Two more women came forward today with allegations that Donald Trump had groped them, including a contestant on his reality show, The Apprentice, as the Republican presidential candidate said accusations of sexual misconduct against him were part of a plot to discredit him a month ahead of the election.
Summer Zervos, who competed on the television show's fifth season in 2006, gave a news conference with celebrity lawyer Gloria Allred in Los Angeles, saying Mr Trump tried to get her to lie down on a bed with him when she met him in 2007 to discuss a possible job.
"He then asked me to sit next to him. I complied.

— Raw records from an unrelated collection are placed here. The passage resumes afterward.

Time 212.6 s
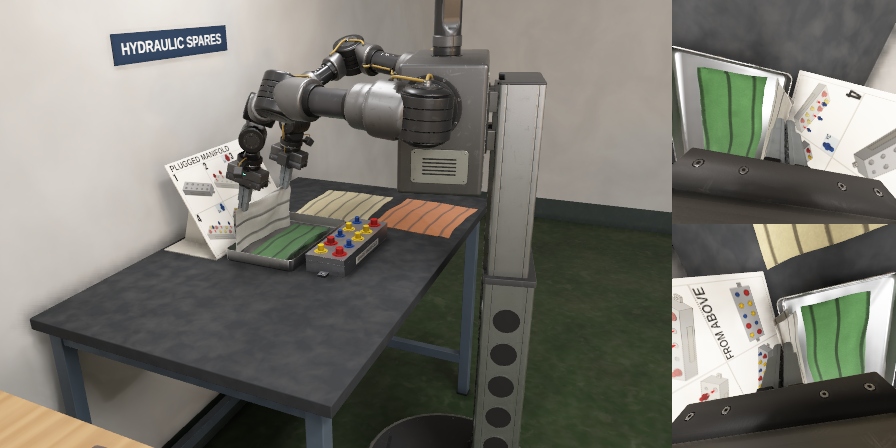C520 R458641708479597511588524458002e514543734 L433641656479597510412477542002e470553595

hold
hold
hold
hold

He then grabbed my shoulder and began kissing me again very aggressively and placed his hand on my breast," said Ms Zervos.
However, Mr Trump said he never met Ms Zervos at a hotel or greeted her inappropriately a decade ago.

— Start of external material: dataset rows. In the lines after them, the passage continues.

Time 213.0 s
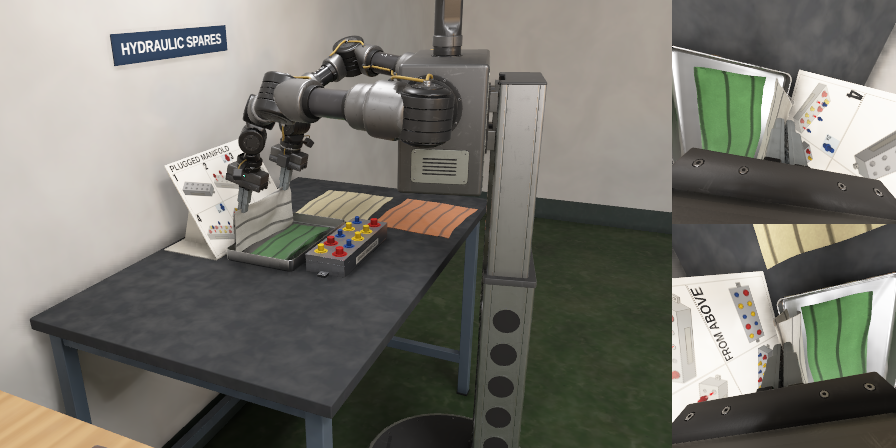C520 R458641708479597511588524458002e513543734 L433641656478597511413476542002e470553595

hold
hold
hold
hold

Separately, the Washington Post published an interview with a woman who said Mr Trump put his hand up her skirt in a crowded New York nightclub in the early 1990s in an unwanted advance, when she had never even met him.

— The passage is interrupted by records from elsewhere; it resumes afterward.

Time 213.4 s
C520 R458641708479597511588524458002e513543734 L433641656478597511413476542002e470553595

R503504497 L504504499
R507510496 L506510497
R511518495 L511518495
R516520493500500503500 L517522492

"It wasn't a sexual come-on. I don't know why he did it. It was like just to prove that he could do it," Kristin Anderson told the paper. Ms Anderson could not immediately be reached for comment.
At a campaign rally this afternoon, Mr Trump angrily denounced the allegations that have been made about him by a series of women in recent days, saying that all the accusations were fabricated.
"I don't know who these people are. I look on television, I think it's a disgusting thing and it's being pushed, they have no witnesses, there's nobody around," Mr Trump said at the rally in Greensboro, NC.
"Some are doing it for probably a little fame, they get some free fame. It's a total set-up. Now suddenly after many, many years, phoney accusers come out less than a month before one of the most important elections in the history of our country," he said.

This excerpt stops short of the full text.